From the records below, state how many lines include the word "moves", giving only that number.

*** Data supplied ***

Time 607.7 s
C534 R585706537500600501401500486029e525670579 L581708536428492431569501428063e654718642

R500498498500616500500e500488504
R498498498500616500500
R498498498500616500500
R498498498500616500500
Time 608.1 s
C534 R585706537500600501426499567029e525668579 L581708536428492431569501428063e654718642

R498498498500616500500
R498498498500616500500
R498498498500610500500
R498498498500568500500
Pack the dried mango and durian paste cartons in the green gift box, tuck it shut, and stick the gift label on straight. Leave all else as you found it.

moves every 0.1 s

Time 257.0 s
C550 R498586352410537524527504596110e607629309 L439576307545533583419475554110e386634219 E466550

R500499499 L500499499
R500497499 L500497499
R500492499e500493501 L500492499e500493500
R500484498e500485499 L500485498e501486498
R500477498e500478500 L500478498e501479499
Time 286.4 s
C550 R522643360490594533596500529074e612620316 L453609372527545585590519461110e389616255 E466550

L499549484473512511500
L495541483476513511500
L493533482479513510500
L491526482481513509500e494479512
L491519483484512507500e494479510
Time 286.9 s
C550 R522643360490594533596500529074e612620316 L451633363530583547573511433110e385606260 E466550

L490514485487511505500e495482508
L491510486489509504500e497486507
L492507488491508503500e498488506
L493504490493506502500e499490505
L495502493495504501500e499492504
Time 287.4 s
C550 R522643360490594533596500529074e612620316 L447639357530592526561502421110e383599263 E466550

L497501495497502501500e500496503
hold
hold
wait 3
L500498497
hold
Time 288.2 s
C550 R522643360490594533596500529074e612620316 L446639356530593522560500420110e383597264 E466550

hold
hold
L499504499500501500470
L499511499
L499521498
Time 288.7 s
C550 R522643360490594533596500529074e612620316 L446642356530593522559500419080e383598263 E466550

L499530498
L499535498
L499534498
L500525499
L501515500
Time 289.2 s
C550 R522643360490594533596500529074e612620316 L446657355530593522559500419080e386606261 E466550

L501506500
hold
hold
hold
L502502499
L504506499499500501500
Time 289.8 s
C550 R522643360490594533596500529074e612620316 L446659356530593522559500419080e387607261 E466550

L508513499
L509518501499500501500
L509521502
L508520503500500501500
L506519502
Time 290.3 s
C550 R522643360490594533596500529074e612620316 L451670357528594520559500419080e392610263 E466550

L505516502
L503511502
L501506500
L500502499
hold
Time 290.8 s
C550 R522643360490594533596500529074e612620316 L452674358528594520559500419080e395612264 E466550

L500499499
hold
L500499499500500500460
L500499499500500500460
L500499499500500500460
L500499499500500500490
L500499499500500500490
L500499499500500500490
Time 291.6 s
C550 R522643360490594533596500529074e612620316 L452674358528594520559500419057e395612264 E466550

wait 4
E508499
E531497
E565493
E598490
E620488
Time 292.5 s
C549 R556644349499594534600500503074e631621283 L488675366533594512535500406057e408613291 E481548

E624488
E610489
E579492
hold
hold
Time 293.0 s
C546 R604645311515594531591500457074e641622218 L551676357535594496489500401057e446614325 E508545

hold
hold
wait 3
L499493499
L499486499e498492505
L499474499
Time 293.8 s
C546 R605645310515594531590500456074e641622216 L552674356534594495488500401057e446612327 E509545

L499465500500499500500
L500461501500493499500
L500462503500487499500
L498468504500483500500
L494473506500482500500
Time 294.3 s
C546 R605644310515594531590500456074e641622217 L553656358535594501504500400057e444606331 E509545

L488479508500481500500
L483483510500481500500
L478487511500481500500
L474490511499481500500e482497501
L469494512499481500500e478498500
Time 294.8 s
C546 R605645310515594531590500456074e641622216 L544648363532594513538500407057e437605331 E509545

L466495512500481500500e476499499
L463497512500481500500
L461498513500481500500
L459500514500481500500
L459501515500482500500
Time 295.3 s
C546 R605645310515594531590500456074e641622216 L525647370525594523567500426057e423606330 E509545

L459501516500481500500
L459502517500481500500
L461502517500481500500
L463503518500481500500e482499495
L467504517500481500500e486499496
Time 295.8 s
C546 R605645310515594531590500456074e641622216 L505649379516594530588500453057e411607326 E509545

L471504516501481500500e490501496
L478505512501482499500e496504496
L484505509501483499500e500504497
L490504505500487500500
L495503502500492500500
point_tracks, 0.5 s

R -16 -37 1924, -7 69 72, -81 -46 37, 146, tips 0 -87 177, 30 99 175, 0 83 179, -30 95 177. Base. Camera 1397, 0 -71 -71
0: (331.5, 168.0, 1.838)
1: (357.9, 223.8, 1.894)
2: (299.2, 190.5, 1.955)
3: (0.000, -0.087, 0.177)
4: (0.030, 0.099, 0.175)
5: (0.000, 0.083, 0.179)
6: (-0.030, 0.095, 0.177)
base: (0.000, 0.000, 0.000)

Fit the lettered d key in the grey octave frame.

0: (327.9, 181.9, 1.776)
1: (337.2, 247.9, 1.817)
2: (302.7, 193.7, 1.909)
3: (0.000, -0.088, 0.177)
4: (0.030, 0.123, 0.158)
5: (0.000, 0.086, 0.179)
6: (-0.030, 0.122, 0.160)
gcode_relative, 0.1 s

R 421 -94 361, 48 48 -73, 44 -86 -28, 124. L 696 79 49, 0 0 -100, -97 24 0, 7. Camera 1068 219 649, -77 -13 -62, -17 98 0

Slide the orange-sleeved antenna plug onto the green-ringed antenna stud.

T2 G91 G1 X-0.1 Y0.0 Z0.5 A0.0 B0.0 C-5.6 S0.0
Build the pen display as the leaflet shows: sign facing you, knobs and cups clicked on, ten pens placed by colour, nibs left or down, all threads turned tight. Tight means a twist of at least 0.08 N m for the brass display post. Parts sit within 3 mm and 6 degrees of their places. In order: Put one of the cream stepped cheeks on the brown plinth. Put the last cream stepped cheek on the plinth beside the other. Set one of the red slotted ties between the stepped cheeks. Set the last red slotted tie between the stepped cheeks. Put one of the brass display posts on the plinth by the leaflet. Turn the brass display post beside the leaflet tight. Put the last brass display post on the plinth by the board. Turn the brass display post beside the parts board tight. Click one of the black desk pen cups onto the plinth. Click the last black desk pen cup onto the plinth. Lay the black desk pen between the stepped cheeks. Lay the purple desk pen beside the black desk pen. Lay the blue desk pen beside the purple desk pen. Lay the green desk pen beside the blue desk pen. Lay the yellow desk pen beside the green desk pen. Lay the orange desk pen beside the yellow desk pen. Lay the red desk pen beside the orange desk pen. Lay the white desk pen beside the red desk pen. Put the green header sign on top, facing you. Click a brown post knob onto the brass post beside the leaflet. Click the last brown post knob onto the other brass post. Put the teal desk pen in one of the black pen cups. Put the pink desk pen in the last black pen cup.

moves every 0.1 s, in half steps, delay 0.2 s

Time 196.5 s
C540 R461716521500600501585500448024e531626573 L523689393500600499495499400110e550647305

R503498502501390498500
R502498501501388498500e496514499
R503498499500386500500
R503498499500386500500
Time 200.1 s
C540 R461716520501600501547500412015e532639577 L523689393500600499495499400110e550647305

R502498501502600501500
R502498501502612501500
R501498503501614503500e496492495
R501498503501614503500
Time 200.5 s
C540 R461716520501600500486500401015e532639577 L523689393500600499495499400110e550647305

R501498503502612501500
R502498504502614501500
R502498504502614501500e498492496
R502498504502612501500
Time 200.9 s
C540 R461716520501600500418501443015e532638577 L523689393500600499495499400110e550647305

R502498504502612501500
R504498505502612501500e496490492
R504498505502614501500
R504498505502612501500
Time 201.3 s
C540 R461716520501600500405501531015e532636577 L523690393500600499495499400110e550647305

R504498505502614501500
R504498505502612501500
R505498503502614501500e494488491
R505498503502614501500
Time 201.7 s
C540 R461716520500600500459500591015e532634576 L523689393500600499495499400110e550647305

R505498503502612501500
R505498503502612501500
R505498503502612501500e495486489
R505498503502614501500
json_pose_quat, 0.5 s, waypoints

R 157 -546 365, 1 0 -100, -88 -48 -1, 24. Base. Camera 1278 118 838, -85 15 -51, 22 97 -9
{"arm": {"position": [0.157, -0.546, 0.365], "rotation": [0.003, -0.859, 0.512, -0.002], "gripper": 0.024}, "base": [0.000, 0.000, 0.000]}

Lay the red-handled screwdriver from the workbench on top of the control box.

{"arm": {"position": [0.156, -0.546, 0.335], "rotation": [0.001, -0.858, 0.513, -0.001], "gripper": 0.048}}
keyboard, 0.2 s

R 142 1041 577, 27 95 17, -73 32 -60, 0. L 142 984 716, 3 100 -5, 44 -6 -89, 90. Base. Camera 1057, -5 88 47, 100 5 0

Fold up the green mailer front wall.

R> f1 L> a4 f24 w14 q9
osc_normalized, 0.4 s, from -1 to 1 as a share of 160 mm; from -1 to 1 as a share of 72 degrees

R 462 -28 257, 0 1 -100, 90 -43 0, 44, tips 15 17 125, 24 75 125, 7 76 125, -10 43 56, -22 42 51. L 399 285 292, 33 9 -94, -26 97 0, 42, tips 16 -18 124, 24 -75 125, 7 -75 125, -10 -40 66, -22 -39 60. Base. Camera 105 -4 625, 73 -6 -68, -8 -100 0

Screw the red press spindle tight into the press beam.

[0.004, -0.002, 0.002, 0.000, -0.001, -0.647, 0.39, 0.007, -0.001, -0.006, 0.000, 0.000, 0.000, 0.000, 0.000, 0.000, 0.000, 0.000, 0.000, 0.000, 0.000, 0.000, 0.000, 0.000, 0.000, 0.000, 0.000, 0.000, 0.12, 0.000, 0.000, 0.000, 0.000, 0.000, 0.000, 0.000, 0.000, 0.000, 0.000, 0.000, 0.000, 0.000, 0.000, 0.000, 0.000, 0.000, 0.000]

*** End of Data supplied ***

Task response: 2